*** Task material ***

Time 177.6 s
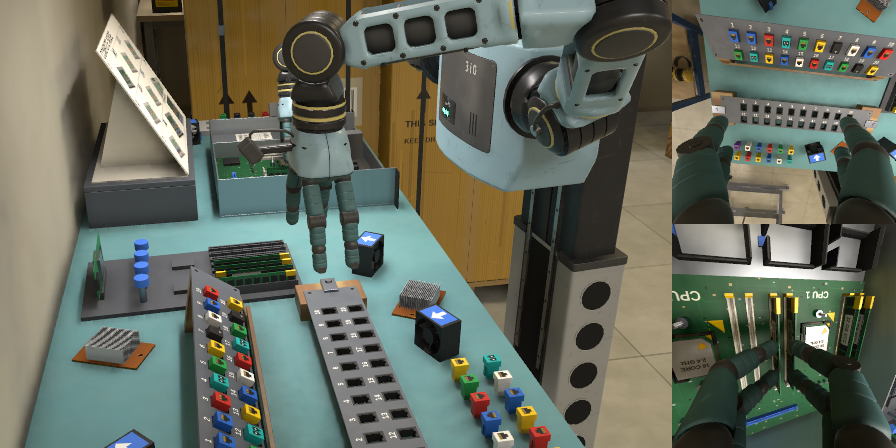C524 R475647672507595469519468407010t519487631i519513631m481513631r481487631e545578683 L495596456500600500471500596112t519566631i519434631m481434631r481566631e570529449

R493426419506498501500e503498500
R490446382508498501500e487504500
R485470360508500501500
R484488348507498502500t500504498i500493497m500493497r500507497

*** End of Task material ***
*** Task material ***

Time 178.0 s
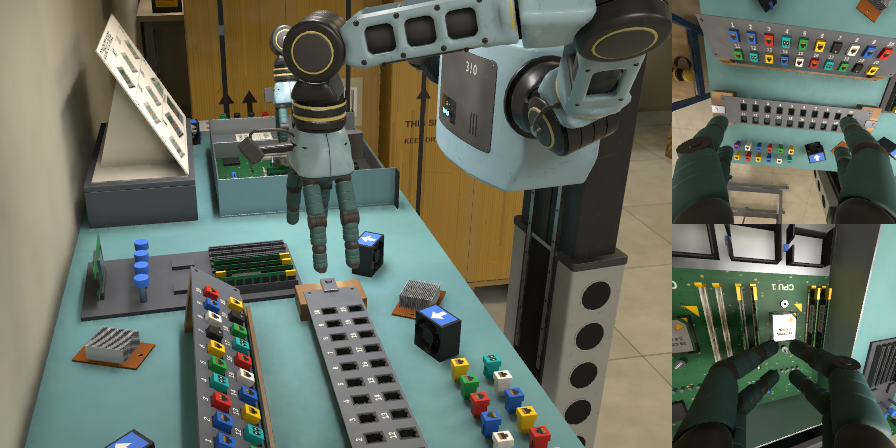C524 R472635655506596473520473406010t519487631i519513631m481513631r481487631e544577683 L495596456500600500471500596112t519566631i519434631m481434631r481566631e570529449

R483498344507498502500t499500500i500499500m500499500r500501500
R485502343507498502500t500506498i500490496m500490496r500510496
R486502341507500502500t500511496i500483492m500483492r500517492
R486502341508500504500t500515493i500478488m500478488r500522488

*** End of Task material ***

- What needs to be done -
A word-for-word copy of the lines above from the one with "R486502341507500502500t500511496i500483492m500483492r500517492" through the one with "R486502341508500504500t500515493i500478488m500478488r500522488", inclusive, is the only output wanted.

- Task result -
R486502341507500502500t500511496i500483492m500483492r500517492
R486502341508500504500t500515493i500478488m500478488r500522488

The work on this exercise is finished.